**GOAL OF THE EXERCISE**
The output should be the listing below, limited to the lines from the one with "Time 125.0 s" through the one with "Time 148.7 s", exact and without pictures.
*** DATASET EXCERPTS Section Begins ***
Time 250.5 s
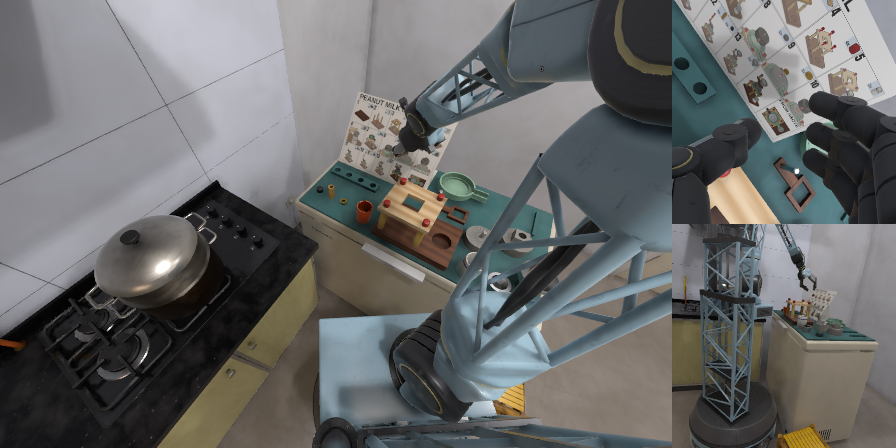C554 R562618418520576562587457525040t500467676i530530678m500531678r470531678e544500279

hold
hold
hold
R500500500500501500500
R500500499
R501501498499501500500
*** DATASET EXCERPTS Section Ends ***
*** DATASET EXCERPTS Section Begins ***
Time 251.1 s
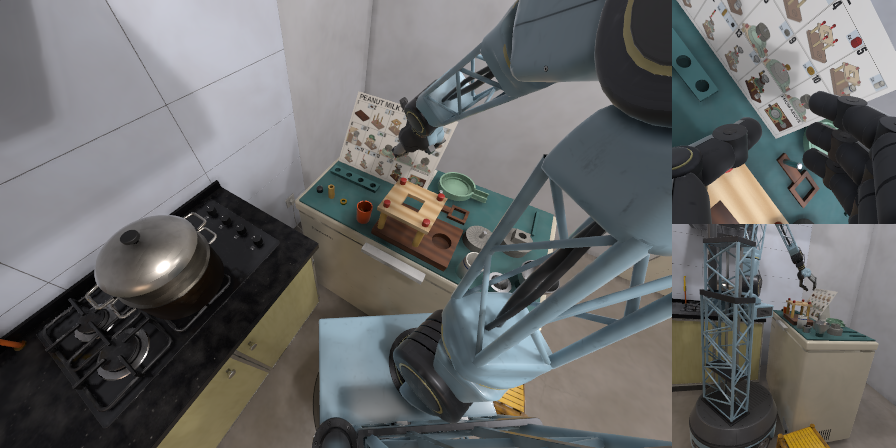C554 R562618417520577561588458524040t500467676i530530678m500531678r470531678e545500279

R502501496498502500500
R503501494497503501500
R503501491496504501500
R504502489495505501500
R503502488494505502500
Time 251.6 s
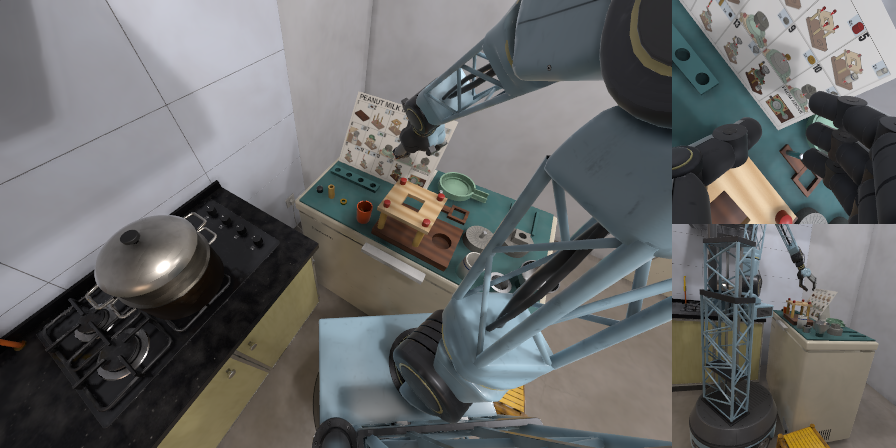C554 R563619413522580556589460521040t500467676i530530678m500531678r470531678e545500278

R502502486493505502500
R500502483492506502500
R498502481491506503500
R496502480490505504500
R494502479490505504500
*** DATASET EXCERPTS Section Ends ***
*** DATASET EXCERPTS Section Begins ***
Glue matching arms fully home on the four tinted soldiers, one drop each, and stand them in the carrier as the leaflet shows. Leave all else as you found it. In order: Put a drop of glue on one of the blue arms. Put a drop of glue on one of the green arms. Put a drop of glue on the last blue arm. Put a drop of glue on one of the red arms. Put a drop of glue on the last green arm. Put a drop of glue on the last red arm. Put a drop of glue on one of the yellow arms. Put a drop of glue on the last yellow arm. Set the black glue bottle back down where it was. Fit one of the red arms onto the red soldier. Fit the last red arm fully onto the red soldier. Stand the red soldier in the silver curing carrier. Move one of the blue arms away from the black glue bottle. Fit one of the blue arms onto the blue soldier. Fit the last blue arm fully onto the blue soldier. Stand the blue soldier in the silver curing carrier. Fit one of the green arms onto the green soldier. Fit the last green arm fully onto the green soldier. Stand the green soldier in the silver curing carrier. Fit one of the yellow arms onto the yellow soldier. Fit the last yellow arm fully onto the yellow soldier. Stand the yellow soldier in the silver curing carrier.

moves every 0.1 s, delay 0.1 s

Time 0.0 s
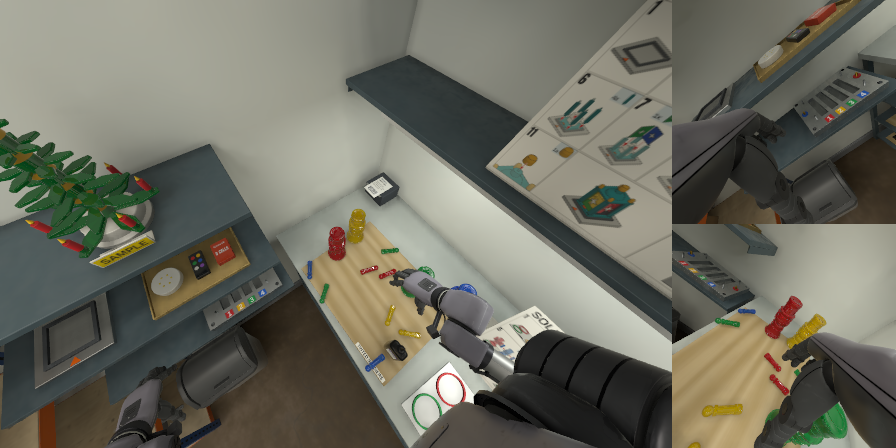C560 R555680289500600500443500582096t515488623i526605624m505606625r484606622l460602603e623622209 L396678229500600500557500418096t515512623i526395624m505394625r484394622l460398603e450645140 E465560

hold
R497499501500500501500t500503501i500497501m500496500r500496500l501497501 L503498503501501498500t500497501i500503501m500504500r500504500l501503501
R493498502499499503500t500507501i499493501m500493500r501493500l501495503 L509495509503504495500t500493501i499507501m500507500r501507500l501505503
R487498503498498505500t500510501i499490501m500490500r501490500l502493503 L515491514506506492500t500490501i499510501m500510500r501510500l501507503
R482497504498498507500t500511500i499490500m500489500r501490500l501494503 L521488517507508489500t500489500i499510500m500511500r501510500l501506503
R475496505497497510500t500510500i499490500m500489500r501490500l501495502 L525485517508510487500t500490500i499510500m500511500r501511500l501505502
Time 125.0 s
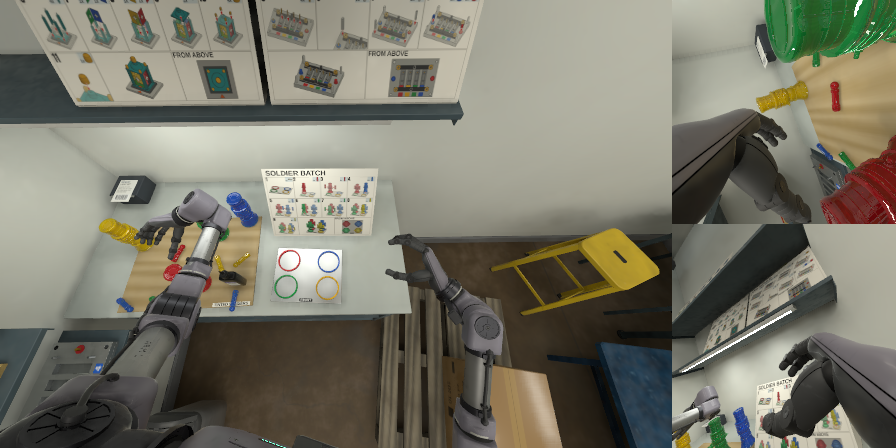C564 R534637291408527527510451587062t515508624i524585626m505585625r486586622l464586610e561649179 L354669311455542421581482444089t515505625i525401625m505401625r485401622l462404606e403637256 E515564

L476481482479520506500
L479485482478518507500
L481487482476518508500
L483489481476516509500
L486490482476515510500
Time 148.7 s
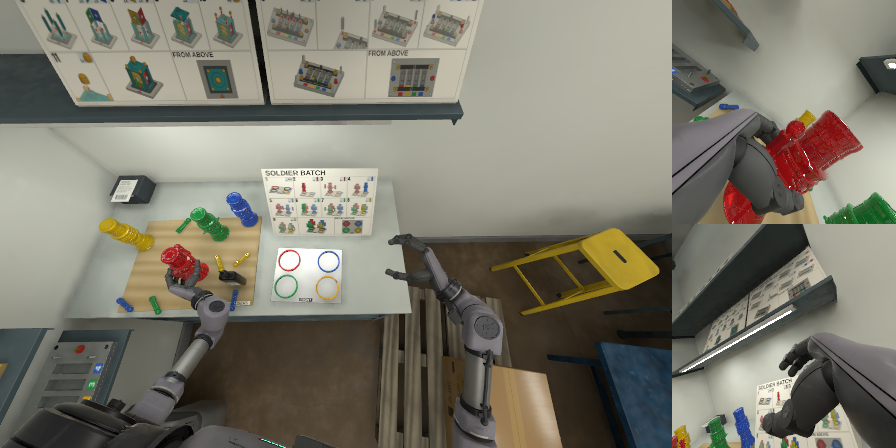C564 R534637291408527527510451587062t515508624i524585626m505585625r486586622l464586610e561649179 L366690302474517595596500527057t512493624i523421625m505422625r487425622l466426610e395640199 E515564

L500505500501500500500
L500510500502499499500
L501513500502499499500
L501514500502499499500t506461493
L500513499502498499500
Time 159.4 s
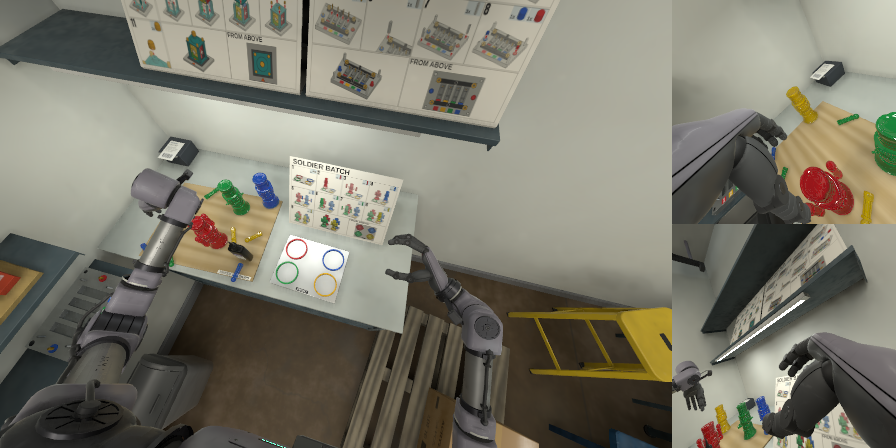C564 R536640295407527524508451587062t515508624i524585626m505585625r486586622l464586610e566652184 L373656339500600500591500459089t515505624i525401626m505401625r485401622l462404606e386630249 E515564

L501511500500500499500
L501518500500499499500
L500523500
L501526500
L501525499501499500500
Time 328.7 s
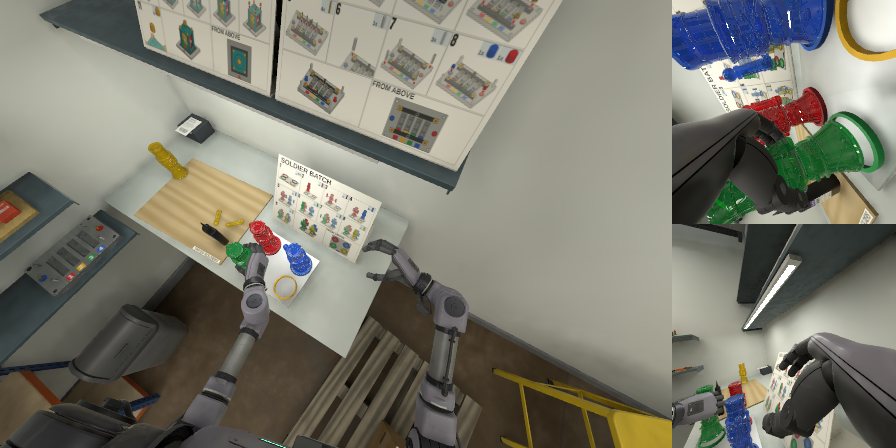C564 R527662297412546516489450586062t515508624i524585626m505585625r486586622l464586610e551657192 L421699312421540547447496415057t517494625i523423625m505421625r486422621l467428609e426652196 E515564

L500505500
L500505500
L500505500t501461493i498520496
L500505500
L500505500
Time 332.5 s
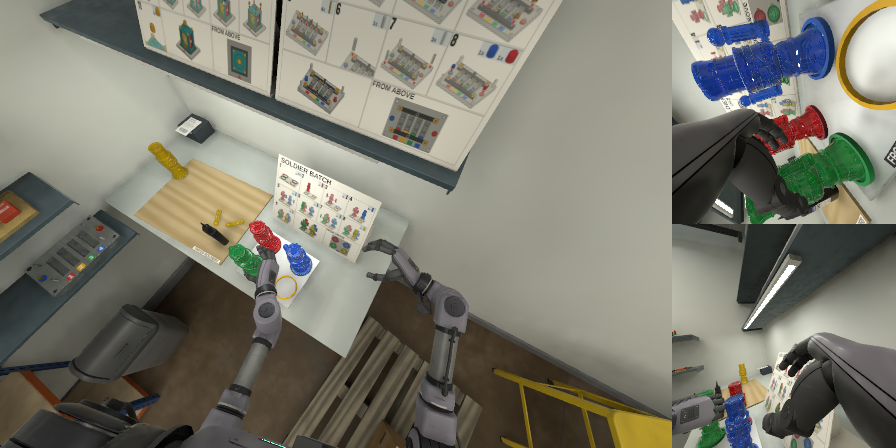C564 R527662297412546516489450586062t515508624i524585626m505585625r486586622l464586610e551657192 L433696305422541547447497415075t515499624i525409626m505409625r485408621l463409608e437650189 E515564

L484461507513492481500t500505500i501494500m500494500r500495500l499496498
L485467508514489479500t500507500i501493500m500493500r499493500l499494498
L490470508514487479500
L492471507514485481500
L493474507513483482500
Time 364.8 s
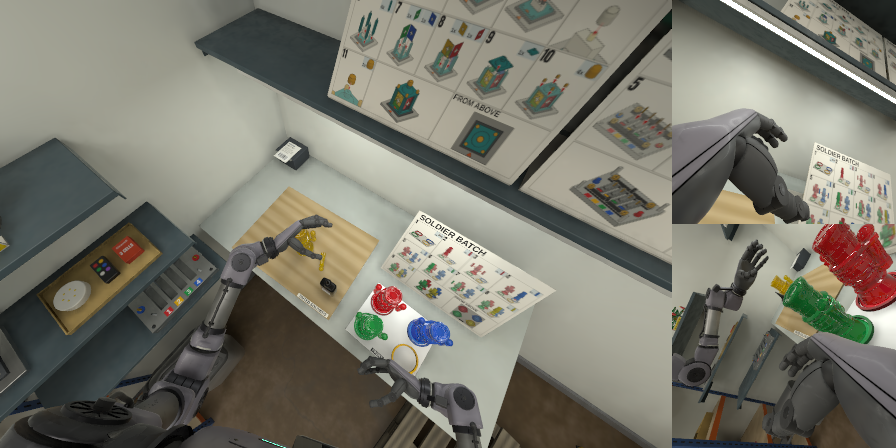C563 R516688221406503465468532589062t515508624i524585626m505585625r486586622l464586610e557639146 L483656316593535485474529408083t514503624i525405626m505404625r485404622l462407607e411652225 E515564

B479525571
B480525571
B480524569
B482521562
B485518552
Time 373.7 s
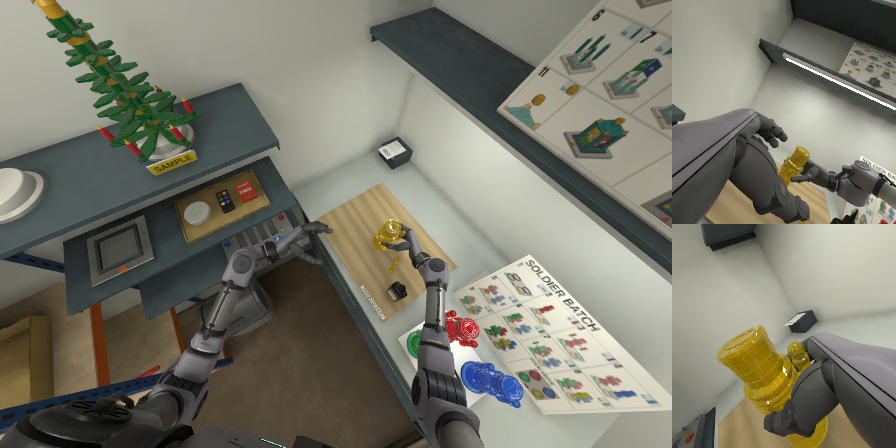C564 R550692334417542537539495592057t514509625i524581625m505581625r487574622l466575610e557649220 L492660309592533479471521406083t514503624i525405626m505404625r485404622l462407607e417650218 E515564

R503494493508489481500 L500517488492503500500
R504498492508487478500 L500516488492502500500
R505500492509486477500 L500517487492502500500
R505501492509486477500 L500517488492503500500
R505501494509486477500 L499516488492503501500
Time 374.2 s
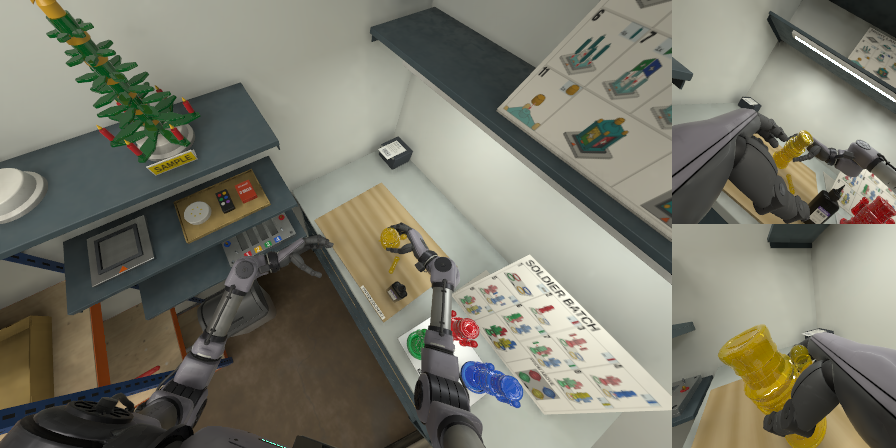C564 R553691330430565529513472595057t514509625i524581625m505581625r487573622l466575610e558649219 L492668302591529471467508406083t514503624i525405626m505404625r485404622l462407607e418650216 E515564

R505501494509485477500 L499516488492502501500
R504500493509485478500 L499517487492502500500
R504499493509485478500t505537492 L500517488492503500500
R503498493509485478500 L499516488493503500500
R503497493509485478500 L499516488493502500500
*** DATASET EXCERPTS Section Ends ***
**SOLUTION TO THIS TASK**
Time 125.0 s
C564 R534637291408527527510451587062t515508624i524585626m505585625r486586622l464586610e561649179 L354669311455542421581482444089t515505625i525401625m505401625r485401622l462404606e403637256 E515564

L476481482479520506500
L479485482478518507500
L481487482476518508500
L483489481476516509500
L486490482476515510500
Time 148.7 s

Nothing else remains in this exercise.